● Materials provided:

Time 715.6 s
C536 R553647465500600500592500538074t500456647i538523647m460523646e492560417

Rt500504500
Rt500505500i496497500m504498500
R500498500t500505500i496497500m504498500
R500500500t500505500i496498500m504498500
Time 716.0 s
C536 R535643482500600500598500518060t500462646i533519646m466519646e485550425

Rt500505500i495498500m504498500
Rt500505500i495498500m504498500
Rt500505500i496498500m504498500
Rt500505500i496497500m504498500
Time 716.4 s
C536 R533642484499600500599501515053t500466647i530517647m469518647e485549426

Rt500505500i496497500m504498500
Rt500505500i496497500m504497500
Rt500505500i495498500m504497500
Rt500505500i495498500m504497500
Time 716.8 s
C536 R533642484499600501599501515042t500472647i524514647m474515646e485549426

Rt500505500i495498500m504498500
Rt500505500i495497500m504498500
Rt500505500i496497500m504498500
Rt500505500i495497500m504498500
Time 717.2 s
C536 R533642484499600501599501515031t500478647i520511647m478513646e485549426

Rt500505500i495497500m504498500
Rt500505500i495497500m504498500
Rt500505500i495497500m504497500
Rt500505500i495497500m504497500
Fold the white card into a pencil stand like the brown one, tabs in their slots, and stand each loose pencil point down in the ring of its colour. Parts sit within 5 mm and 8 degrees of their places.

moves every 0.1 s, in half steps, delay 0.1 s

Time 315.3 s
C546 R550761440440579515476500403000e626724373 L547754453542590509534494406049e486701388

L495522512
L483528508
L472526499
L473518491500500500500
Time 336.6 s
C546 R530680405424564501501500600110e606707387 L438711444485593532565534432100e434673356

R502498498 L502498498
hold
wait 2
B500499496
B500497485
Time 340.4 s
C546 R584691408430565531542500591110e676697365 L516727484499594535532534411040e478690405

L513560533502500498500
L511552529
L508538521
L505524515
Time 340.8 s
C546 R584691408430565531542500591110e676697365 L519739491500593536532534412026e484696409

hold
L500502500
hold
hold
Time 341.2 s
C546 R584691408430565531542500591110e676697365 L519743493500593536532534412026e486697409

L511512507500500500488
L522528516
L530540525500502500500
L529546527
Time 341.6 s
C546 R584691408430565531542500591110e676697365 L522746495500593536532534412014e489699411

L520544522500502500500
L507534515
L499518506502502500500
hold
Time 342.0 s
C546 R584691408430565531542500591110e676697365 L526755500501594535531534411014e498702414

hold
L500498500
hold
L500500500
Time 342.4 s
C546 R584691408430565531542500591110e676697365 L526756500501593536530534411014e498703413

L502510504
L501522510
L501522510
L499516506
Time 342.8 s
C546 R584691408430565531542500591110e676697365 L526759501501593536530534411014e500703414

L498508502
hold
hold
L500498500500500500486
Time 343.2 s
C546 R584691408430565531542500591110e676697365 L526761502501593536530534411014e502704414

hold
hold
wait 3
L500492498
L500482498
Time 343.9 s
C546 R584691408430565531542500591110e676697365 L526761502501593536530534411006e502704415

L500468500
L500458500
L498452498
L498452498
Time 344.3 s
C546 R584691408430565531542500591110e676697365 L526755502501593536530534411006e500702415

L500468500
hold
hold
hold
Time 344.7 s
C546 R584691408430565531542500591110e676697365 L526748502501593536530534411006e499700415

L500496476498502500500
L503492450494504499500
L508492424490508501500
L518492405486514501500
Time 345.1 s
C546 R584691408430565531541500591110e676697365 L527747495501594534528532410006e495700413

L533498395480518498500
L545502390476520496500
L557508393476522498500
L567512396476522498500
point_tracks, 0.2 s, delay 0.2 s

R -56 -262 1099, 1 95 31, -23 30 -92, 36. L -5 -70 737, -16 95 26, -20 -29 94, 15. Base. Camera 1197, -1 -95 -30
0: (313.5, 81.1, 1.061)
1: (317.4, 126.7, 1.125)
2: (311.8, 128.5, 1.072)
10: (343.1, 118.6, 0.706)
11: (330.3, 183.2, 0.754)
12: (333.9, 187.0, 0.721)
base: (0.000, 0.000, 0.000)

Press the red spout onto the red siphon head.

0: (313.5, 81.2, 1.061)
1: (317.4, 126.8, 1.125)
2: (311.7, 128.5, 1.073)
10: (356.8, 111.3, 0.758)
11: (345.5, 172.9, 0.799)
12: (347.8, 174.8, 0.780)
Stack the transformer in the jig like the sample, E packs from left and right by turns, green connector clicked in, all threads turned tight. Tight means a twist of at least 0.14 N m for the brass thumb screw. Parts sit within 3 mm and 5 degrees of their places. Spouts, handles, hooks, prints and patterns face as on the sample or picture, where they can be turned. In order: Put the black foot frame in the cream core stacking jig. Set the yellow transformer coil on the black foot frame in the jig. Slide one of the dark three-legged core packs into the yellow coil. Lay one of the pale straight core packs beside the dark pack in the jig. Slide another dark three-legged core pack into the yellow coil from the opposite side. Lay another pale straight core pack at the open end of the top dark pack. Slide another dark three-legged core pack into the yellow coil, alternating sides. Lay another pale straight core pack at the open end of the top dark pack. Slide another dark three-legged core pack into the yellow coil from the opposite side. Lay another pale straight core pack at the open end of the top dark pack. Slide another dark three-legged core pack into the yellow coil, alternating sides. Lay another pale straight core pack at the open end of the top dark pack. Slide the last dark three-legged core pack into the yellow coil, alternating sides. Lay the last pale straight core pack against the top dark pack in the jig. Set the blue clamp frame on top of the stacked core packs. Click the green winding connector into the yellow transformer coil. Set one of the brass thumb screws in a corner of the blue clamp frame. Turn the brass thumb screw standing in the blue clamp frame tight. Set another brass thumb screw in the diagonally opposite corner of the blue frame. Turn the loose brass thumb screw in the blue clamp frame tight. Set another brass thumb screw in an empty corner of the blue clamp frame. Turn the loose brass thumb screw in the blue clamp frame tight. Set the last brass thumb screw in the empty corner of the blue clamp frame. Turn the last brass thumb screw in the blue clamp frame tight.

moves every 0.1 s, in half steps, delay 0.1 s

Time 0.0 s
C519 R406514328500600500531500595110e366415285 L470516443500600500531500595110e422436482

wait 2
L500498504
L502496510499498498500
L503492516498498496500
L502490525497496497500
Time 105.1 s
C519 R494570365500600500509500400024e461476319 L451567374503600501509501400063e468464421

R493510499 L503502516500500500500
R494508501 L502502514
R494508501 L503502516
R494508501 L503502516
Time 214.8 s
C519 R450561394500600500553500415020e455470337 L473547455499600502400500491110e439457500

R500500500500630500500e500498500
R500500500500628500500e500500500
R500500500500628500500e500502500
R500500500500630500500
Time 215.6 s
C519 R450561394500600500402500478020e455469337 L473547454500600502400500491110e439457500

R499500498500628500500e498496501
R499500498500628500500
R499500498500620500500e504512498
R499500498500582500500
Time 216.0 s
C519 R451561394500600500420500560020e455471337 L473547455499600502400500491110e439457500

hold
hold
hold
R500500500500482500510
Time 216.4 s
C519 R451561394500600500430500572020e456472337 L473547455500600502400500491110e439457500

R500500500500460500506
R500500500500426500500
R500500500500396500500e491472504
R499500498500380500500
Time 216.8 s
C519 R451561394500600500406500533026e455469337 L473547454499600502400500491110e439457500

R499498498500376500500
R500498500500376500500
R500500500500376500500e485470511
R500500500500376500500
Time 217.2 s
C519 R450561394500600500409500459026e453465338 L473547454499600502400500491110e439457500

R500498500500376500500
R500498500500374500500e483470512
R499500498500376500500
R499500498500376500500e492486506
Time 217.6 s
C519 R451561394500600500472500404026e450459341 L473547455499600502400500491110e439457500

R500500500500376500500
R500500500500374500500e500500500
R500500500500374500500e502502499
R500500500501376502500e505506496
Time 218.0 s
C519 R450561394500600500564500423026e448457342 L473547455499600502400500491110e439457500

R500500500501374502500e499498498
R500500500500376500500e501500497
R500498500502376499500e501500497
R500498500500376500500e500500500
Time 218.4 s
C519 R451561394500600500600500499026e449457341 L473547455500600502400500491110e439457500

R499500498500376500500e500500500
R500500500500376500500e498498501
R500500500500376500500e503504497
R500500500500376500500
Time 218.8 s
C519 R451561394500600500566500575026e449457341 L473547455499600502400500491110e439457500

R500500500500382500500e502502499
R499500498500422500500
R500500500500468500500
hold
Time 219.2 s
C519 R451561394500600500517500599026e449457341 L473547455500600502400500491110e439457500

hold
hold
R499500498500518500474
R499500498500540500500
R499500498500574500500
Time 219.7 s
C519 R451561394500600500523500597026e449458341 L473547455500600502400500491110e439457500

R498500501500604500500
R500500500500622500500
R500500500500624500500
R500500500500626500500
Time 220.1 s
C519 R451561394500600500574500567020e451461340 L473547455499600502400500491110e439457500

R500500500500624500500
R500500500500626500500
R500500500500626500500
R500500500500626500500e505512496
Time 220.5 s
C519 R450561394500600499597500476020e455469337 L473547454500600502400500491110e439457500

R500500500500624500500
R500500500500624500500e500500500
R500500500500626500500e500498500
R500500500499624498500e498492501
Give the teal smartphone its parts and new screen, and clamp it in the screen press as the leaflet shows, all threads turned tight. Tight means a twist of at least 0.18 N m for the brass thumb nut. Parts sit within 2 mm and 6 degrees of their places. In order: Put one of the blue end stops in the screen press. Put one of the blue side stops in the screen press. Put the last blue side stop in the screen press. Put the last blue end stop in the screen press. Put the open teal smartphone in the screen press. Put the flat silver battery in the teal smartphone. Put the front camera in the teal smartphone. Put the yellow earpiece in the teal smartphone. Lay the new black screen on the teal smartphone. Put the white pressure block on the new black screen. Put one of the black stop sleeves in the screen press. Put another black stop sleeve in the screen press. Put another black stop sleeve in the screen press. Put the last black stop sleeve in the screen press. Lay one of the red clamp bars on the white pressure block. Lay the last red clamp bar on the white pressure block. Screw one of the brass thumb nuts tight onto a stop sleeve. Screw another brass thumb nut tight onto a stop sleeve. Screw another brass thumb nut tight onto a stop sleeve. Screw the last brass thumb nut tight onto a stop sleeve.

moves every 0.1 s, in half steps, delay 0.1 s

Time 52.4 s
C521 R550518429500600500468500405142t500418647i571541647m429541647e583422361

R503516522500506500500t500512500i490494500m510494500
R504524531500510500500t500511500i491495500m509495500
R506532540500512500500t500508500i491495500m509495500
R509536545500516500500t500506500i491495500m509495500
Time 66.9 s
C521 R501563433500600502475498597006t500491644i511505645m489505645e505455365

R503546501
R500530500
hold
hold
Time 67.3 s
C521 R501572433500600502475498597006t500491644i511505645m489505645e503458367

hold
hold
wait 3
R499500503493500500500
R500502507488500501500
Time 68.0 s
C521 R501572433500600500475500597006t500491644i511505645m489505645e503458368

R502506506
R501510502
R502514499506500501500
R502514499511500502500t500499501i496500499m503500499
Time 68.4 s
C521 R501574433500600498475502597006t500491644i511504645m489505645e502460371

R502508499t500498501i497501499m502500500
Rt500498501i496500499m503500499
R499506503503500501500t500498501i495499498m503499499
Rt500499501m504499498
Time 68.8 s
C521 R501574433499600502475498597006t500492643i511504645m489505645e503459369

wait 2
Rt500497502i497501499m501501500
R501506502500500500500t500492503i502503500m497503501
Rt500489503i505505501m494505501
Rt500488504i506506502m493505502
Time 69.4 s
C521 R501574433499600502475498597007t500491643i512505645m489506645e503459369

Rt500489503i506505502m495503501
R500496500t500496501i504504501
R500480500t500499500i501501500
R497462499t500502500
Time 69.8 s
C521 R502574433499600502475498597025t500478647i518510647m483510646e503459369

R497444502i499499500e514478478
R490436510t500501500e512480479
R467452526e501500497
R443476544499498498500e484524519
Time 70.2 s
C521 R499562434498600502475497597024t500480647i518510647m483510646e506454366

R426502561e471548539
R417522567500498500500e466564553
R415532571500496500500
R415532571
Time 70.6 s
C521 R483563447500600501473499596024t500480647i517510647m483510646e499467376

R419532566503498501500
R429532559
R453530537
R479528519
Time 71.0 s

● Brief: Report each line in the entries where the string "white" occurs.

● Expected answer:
Fold the white card into a pencil stand like the brown one, tabs in their slots, and stand each loose pencil point down in the ring of its colour. Parts sit within 5 mm and 8 degrees of their places.
Give the teal smartphone its parts and new screen, and clamp it in the screen press as the leaflet shows, all threads turned tight. Tight means a twist of at least 0.18 N m for the brass thumb nut. Parts sit within 2 mm and 6 degrees of their places. In order: Put one of the blue end stops in the screen press. Put one of the blue side stops in the screen press. Put the last blue side stop in the screen press. Put the last blue end stop in the screen press. Put the open teal smartphone in the screen press. Put the flat silver battery in the teal smartphone. Put the front camera in the teal smartphone. Put the yellow earpiece in the teal smartphone. Lay the new black screen on the teal smartphone. Put the white pressure block on the new black screen. Put one of the black stop sleeves in the screen press. Put another black stop sleeve in the screen press. Put another black stop sleeve in the screen press. Put the last black stop sleeve in the screen press. Lay one of the red clamp bars on the white pressure block. Lay the last red clamp bar on the white pressure block. Screw one of the brass thumb nuts tight onto a stop sleeve. Screw another brass thumb nut tight onto a stop sleeve. Screw another brass thumb nut tight onto a stop sleeve. Screw the last brass thumb nut tight onto a stop sleeve.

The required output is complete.